我正在尝试使用 Keras 对 IMDB 电影评论进行二元分类。以下是我使用的代码

from keras import models
from keras import layers

model = models.Sequential()
model.add(layers.Dense(16,activation="relu",input_shape=(10000,)))
model.add(layers.Dense(16,activation="relu"))
model.add(layers.Dense(1,activation="sigmoid"))

model.compile(optimizer="rmsprop",loss="binary_crossentropy",metrics=["acc"])

history = model.fit(partial_x_train,partial_y_train,epochs=20,batch_size=512,validation_data = (x_val,y_val))

每个输入张量的形状如下。

print(partial_x_train.shape) --> (15000,10000)
print(partial_y_train.shape)--> (15000,10000)
print(x_val.shape) --> (10000,10000)
print(y_val.shape) --> (10000,10000)

但在执行上述程序时,出现以下错误

ValueError: in user code:
ValueError: logits and labels must have the same shape ((None,1) vs (None,10000))
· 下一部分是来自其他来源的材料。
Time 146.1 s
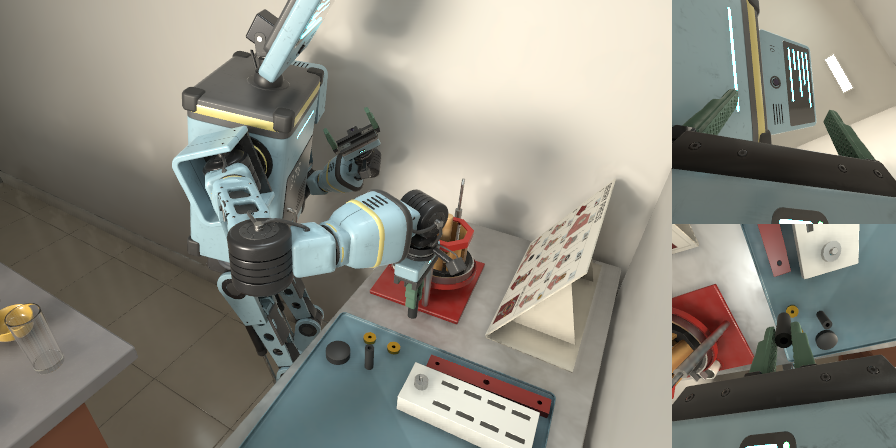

搜索了很多 SO 问题,但不明白我做错了什么。有人可以帮我避免这个错误并编译模型吗?

解决方法

ValueError 所述,您正在尝试计算形状 ((None,1)(None,10000)) 之间的损失。如果您发布或参考 IMDB 的训练集就很清楚了。尝试使用来自 keras 的内置 IMDB 数据集。

import numpy as np
from tensorflow import keras
from tensorflow.keras import layers

max_features = 20000  # Only consider the top 20k words
maxlen = 200  # Only consider the first 200 words of each movie review

(x_train,y_train),(x_val,y_val) = keras.datasets.imdb.load_data(
    num_words=max_features
)

print(len(x_train),"Training sequences")
print(len(x_val),"Validation sequences")

x_train = keras.preprocessing.sequence.pad_sequences(x_train,maxlen=maxlen)
x_val = keras.preprocessing.sequence.pad_sequences(x_val,maxlen=maxlen)

x_train.shape,y_train.shape
# ((25000,200),(25000,))

根据您的型号

model = models.Sequential()
model.add(layers.Dense(16,activation="relu",input_shape=(maxlen,)))
model.add(layers.Dense(16,activation="relu"))
model.add(layers.Dense(1,activation="sigmoid"))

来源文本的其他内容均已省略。